I think I'm missing few things?
This task was introduced in [Dietterich2000] to illustrate some issues in hierarchical reinforcement learning. There are 4 locations (labeled by different letters) and your job is to pick up the passenger at one location and drop him off in another. You receive +20 points for a successful dropoff, and lose 1 point for every timestep it takes. There is also a 10 point penalty for illegal pick-up and drop-off actions
From the paper Hierarchical Reinforcement Learning: Learning sub-goals and state-abstraction
In terms of state space there are 500 possible states: 25 squares, 5 locations for the passenger (counting the four starting locations and the taxi), and 4 destinations.

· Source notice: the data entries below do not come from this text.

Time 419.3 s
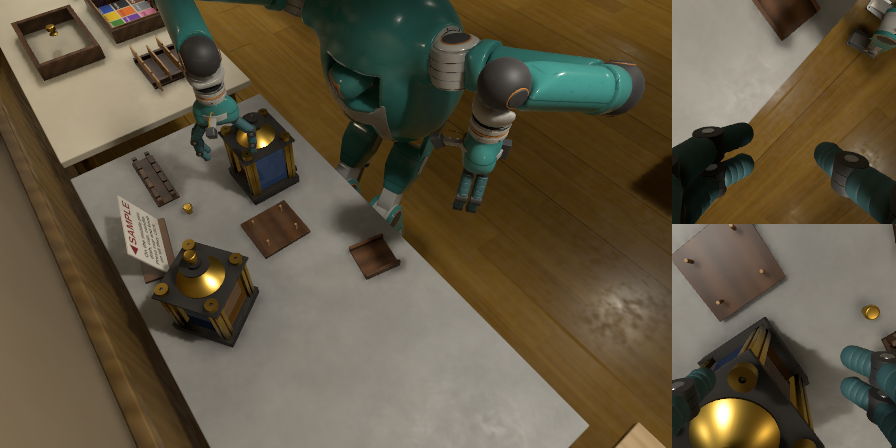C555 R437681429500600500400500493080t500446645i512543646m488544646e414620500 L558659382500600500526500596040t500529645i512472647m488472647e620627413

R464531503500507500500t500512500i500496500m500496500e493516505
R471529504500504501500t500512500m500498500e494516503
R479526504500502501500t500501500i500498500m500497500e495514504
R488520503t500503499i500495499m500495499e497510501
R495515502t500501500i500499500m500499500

When working with enumerated states, then the count of classes in each dimension in which state can vary multiplies out to get the total state space "volume". It is valid for the taxi to be in any location on the grid (25), for the passenger to in any of 5 locations at that time (including in the taxi or in some location that they did not want to be dropped in), and for the passenger's destination to be any of the four special locations. These values are all independent and could occur in any combination. Hence 25 * 5 * 4 = 500 total states.
The terminal state is when the passenger location is the same as the destination location. Technically there are some unreachable states which show the passenger at the destination and the taxi somewhere else. But the state representation still includes those, because it is easier to do so.